Yeah. Okay. So that is identification. I’m identifying myself with quality of responsible, and I’m narrow-mindedly doing so. So I’m favoring certain aspects of being over others, which means I’m necessarily xing out or putting into my shadow other attributes that might be true of me if I had a more open-minded sense of who I was.

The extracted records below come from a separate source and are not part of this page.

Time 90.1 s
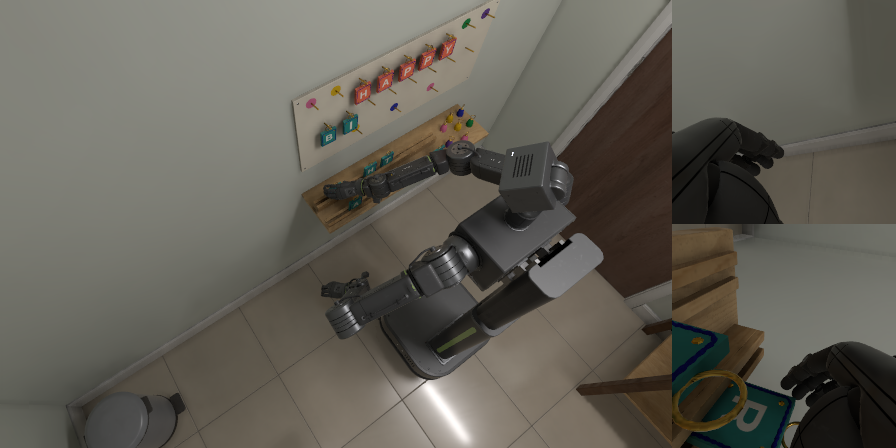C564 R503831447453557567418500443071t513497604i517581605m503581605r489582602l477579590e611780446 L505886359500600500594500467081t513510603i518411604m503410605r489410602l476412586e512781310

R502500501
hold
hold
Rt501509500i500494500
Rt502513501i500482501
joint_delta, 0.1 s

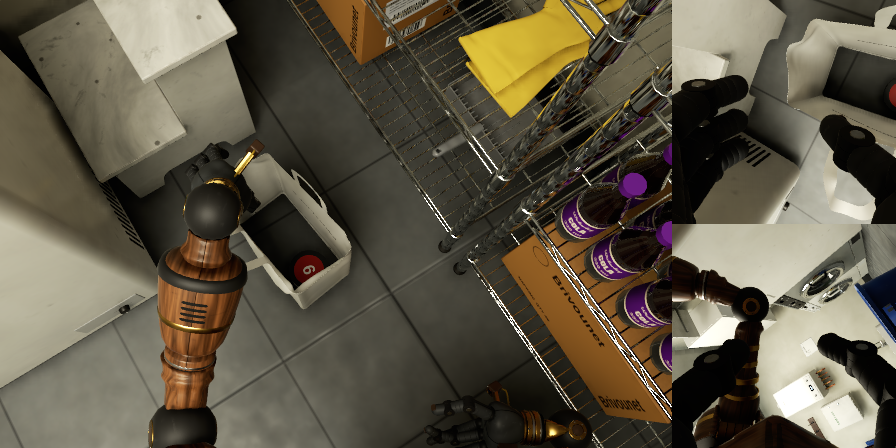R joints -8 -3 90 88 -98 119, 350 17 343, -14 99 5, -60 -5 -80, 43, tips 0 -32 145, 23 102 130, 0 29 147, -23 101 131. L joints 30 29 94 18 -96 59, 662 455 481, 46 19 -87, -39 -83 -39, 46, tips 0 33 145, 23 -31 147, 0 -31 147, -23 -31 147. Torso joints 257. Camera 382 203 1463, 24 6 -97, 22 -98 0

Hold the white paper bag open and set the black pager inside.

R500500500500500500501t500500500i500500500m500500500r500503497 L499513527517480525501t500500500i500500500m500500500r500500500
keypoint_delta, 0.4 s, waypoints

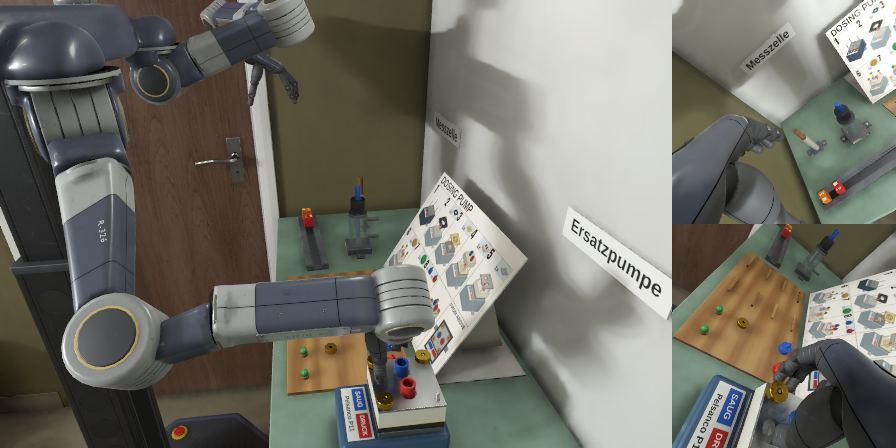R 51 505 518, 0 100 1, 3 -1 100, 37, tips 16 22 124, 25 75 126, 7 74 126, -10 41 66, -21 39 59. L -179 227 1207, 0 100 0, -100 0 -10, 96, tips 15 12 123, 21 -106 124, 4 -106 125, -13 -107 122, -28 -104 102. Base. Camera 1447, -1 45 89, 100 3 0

Courtney Smith [00:25:21]:

Well, yeah, because a lot of these identity structures also get created when we’re not that old, so they’re not super complex and nuanced. So they tend to have a very black-and-white quality to them, and they tend to really sort of be very simple, responsible.

Dr. Caneel Joyce [00:25:38]:

Is this okay? Like, kind is being nice, not sharing any so-called negative feedback.

Courtney Smith [00:25:48]:

Right?

Dr. Caneel Joyce [00:25:48]:

Yeah.

Courtney Smith [00:25:49]:

Right.

Dr. Caneel Joyce [00:25:50]:

Okay.

Courtney Smith [00:25:50]:

And so they tend to have quite a narrow quality to them because these words were not we didn’t live and experience these words as sophisticated grown ups. We came into contact with these concepts and developed a sense of identity in a time when we were pretty simple.

Dr. Caneel Joyce [00:26:10]:

We were writing a pretty simple rulebook with big crayolas.

Courtney Smith [00:26:14]:

And also there’s really good science, right, that rules that are simple, they may be wrong a certain percentage of the time, but they also are really fast to learn and very fast to implement. And so from a neuroscience perspective, in terms of why do identities arise, there’s a lot of efficiency to be gained from a brain science perspective, making assumptions about patterns in terms of how the world’s working and how I need to show up. It allows us to have shortcuts. And shortcuts, by definition, need to be efficient. Simpler shortcuts are more efficient. So none of these identity structures really allow complexity, which is great in terms of developing an ego when you’re a small child. But as we get to be grown ups and are facing much more difficult problems and complicated situations, they’re not going to give us the flexibility that we need to fully face what we’re up against.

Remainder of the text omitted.